Added task "task_5" (sleep: 2189 )
Setting PRNG engine to seed 1473233571284950700
"Task task_6: Generated data [[0,0,0][1,1,0][0,0,1][0,0,1][0,1,1][1,0,0][1,0,0][1,0,1][0,0,0][0,0,0]]"
Added task "task_6" (sleep: 470 )
Setting PRNG engine to seed 1473233571285950800
"Task task_7: Generated data [[0,0,0][1,0,0][0,1,1][1,0,0][1,0,1][0,1,0][1,0,1][0,1,0][1,1,0][0,0,1]]"
Added task "task_7" (sleep: 6789 )
Setting PRNG engine to seed 1473233571285950800
"Task task_8: Generated data [[0,0,0][1,0,0][0,1,1][1,0,0][1,0,1][0,1,0][1,0,1][0,1,0][1,1,0][0,0,1]]"
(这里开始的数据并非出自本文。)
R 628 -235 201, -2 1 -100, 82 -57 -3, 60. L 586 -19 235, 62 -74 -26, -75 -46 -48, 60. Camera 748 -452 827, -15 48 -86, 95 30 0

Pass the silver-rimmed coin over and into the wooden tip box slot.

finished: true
Added task "task_8" (sleep: 6793 )
Setting PRNG engine to seed 1473233571286950900
"Task task_9: Generated data [[1,0,1][1,1,1][1,0,0][1,1,0][0,1,1][0,0,0][1,0,1][1,0,1][0,0,0][1,0,1]]"
Added task "task_9" (sleep: 9347 )
虽然还是有太多的重复(似乎生成了相同的数据对)。这也有一个巨大的缺点,即它受制于 TaskCommData
对象的创建速度以及创建此 class 的两个实例之间的时间。创建速度越快,用 std::chrono::system_clock::now()
) 测得的差异越小。这似乎不是生成种子的好方法(当然我可能弄错了 :D)。
知道如何解决这个问题吗?即使问题出在种子上,我仍然不明白为什么在 TaskManager::initData()
中一切正常,而在这里却没有那么多。
所以,是的,第一种情况是正确的:如果您使用相同(默认)种子为所有 PRNG 播种,它们必须产生相同的数字序列。这就是他们设计的目的。
在你的第二种情况下,你使用基于时间的种子,你注意到这也不是很好,因为你实际上只得到三个不同的种子值,你也注意到这不是令人惊讶的是,不同的种子大致在同一时间生成。所以,这是另一个说明为什么基于时间的种子通常不好的例子。老实说,我不知道为什么我们仍然教那个。根据时间播种是个好主意的情况实际上非常罕见¹,如果我想一想,只要您需要的东西实际上是从外部无法预测的。如果您不需要真正不可预测,任何静态种子都可以。
那么,事情就是这样:简单地使用您的任务编号作为种子怎么样?这样,您就可以保证拥有与任务一样多的不同 PRN 序列。如果你需要在不同的运行中有不同的值,你仍然可以先取一个基于时间的随机数(或者更好:向你的 OS 询问一个随机数!)并再次将任务编号添加到其中给你保证不同的序列。
¹ 基于时间的播种一直是 大量 未经授权访问背后的安全问题。典型示例:一些联网的过程控制系统有一个 Web 界面,您需要登录该界面。然后您会得到一个带有秘密会话 ID 的 cookie。唯一的问题是这个会话 ID 只是一个受已知 "stringifier" 约束的随机数,并且 RNG 是用实际用户登录时的时间播种的。因为确定设备时间通常很容易,并且很容易猜出登录可能发生的时间范围,该会话 ID 远非秘密,并且通常可以通过极少量的尝试来暴力破解。